Let the following matrix be given. Note that we are in the field consisting of five integers:
F = (0, 1, 2, 3, 4)
$A = \begin{bmatrix} 1 & 2 & 0\\ 3 & 2 & 1\\ 0 & 2 & 2 \end{bmatrix}$
The Jordan Normal Form of the matrix is
$J = \begin{bmatrix} 0 & 1 & 0\\ 0 & 0 & 1\\ 0 & 0 & 0 \end{bmatrix}$
Now, to find the basis transformation matrix, I know first of all that $A^3 = 0$. Now I want to consider $A^2 = \begin{bmatrix} 2 & 1 & 2\\ 4 & 2 & 4\\ 1 & 3 & 1 \end{bmatrix}$
Choosing $v_3 = \begin{bmatrix} 0\\ 0\\ 1 \end{bmatrix}$, we see that $A^2v_3 = \begin{bmatrix} 2\\ 4\\ 1 \end{bmatrix}$, so $v_3$ is not in the kernel of $A^2$. I will set $v_2 = \begin{bmatrix} 1 & 2 & 0\\ 3 & 2 & 1\\ 0 & 2 & 2 \end{bmatrix} * \begin{bmatrix} 0\\ 0\\ 1 \end{bmatrix} = \begin{bmatrix} 0\\ 1\\ 2 \end{bmatrix}$ and $v_1 = \begin{bmatrix} 1 & 2 & 0\\ 3 & 2 & 1\\ 0 & 2 & 2 \end{bmatrix} * \begin{bmatrix} 0\\ 1\\ 2 \end{bmatrix} = \begin{bmatrix} 2\\ 4\\ 2 \end{bmatrix}$
Now set $S = [v_1, v_2, v_3] = \begin{bmatrix} 2 & 0 & 0\\ 4 & 1 & 0\\ 2 & 2 & 1\\ \end{bmatrix}$. I now want to find the inverse of S so I can check whether $S^{-1}*A*S = J$, but I am not sure how I can do this while staying in the field F, as fractions inevitably come up when I do it normally.

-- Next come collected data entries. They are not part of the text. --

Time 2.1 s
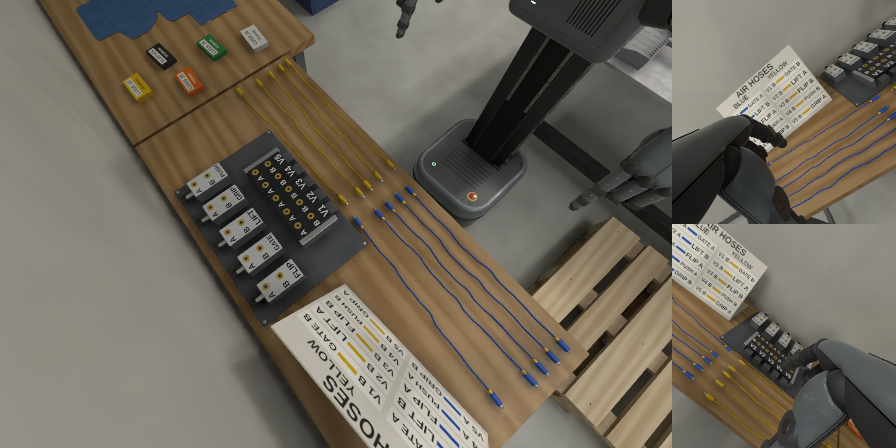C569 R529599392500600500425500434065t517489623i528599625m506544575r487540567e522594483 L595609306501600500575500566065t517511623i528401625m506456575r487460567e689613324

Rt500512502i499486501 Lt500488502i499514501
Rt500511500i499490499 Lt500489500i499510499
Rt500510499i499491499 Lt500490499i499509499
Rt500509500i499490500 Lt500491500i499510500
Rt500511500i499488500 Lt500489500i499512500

I am also not entirely sure if my approach to finding S was correct.
Thank you for your help.
Your approach to finding $S$ is correct.
The fact that $A^2 \neq 0$, $A^3 = 0$, and $A^2 v_3 \neq 0$ ensures that the vectors $A^2v_3, Av_3, v_3$ are linearly independent over the field $\Bbb F$. As such, the matrix $S$ that you construct has linearly independent columns, and so it is necessarily possible to compute its inverse while staying in the field $\Bbb F$. The trick is that instead of dividing as you normally would (which would lead to fractions), you multiply by multiplicative inverses.

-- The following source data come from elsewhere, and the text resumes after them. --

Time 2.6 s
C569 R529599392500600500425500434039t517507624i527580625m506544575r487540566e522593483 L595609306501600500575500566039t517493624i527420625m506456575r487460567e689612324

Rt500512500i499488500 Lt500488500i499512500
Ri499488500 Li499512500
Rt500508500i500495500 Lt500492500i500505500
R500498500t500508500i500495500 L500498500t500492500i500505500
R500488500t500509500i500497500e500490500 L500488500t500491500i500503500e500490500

Let's compute the inverse of your matrix $S$ using Gaussian elimination. We reduce the augmented matrix $[S \mid I]$, $$ \pmatrix{2 & 0 & 0 & 1 & 0 & 0\\ 4 & 1 & 0 & 0 & 1 & 0\\ 2 & 2 & 1 & 0 & 0 & 1}. $$ To begin, we could "divide" the first row by $2$. Note that "dividing" in this context means multiplying by the multiplicative inverse. In other words, the number that we should multiply the first row by is the solution to the equation $2 x \equiv 1 \pmod 5$. You can verify that $x = 3$ is the solution, since $2(3) = 6 \equiv 1 \pmod 5$. So, our first step will be to multiply the first row by $3$. This leads to $$ \pmatrix{1 & 0 & 0 & 3 & 0 & 0\\ 4 & 1 & 0 & 0 & 1 & 0\\ 2 & 2 & 1 & 0 & 0 & 1}. $$ As it so happens, no further divisions are required now. For the next operations we can subtract $4R_1$ from $R_2$, $2R_1$ from $R_3$, and $2R_2$ from $R_3$. Doing so and reducing entries modulo 5 along the way results in the reduced matrix $$ \pmatrix{ 1 & 0 & 0 & 3 & 0 & 0\\ 0 & 1 & 0 & 3 & 1 & 0\\ 0 & 0 & 1 & 3 & 3 & 1}. $$ So, the inverse of $S$ in $\Bbb F$ is $$ \pmatrix{3 & 0 & 0\\3 & 1 & 0\\3 & 3 & 1}. $$